First, ignore the Cd, Cu values. The Sd, S0, Su 3 numbers alone imply RN probabilities of the up-move and down-move.

Next, using the RNP values we can replicate ANY contract including the given C contract.

The number of shares in the replication is actually the delta-hedge of the call.

[1] “Payout outcomes” mean the contract pays Cd dollars in the down-state and Cu dollars in the up-state.
—— That’s the first knowledge pearl to internalize…————

* 1-step binomial call option 
– this option contract can be replicated with stocks + bonds. Rebalancing not necessary.
– RNP/MG is an alternative to replication
* 1-step 3-state call option
– can’t replicate with stocks + ….
– RNP non-unique
(That’s assuming the 3 outcomes don’t accidentally line up.)
* 2-step 3-state call option, i.e. allowing rebalancing
– can replicate with stocks + bonds but needs rebalancing (self-financed, of course)
– RNP/MG is an alternative to replication

* fine-grained call options — infinite steps, many states
can replicate (terminal) payout with stocks + bonds, but needs dynamic delta-hedge (self-financed of course)
– * required number of stocks = delta

greeks on the move – intuitively

When learning option valuations and greeks, people often develop quick reflexes about what-if’s. Even a non-technical person can develop some of these intuitions. Because these are quick and often intuitive, this knowledge is often more practical and useful than the math details.

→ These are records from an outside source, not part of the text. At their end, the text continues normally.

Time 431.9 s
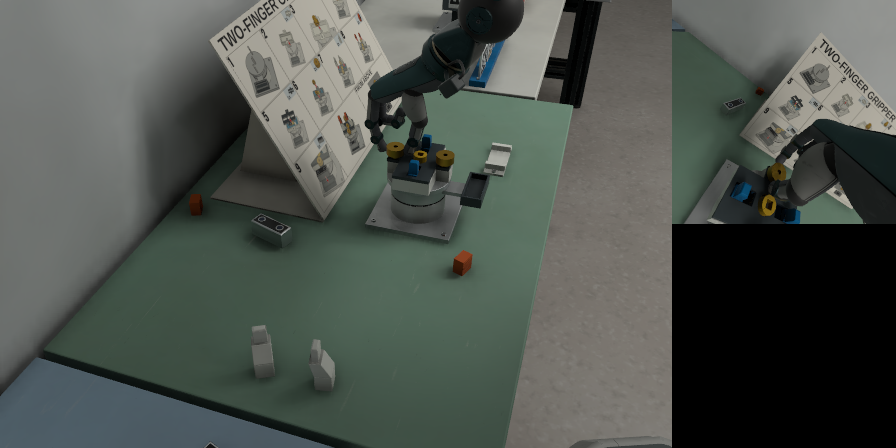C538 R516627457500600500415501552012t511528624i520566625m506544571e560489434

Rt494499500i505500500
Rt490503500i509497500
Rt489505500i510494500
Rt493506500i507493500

Some of these observations are practically important while others are obscure.

Q3: How would all indicators of an ATM instrument move when underlier rises/falls?
QQ: What if the instrument has very low/high volatility?
QQ: What if the instrument is far/close to expiry?

Q5: How would all indicators of a deep OTM (deep ITM is rare) instrument move when underlier moves towards/from strike?
QQ: What if the instrument has very low/high volatility?
QQ: What if the instrument is far/close to expiry?

Q7: How would all indicators of a deep-OTM/ATM instrument move when sigma_imp rises/falls?
QQ: What if the instrument has very low/high volatility?
QQ: What if the instrument is far/close to expiry?

Q9: How would all indicators of a deep-OTM/ATM instrument move when approaching maturity?
QQ: What if the instrument has very low/high volatility?

“Indicators” include all greeks and option valuation. The “instrument” can be a European/American call/put/straddle.

Essential BS-M, my 2nd take

People ask me to give a short explanation of Black-Scholes Model (not BS-equ or BS-formula)…

I feel random variable problems always boil down to the (inherent) distribution, ideally in the form of a probability density function.

Back to basics. Look at the height of all the kids in a pre-school — There’s a distribution. Simplest way to describe this kind of distribution is a histogram [.8 -1m], [1-1.2m], [1.2-1.4m] … A probability distribution is a precise description of how the individual heights are “distributed” in a population.

Now consider another distribution — Toss 10 fair dice at once and add up the points to a “score”. Keep tossing to get a bunch of scores and examine the distribution of scores. If we know the inherent, natural distribution of the scores, we have the best possible predictor of all future outcomes. If we get one score per day, We can then estimate how soon we are likely to hit a score above 25. We can also estimate by the 30th toss, how “surely” cumulative-score would have exceeded 44.

For most random variables in real life, the inherent distribution is not a simple math function like our little examples. Instead, practioners work out a way to *characterize* the distribution. This is the standard route to solve random variable problems because characterizing the underlying distribution (of the random variable) unlocks a whole lot of insights.

Above are random variables in a static context. Stock price is an evolving variable. There’s a Process. In the following paragraphs, I have mixed the random process and the random variable at the end of the process. The process has a σ and the variable (actually its value at a future time) also has a σ.
In option pricing, the original underlying Random Process Variable (RPV) is the stock price. Not easy to characterize. Instead, the pioneers picked an alternative RPV i.e. R defined as ln(Sn+1 / Sn) and managed to characterize R’s behavior. Specifically, they characterized R’s random walk using a differential equation parametrized by a σinst i.e. the instantaneous volatility [1]. This is the key parameter of the random walk or the Geometric Brownian motion.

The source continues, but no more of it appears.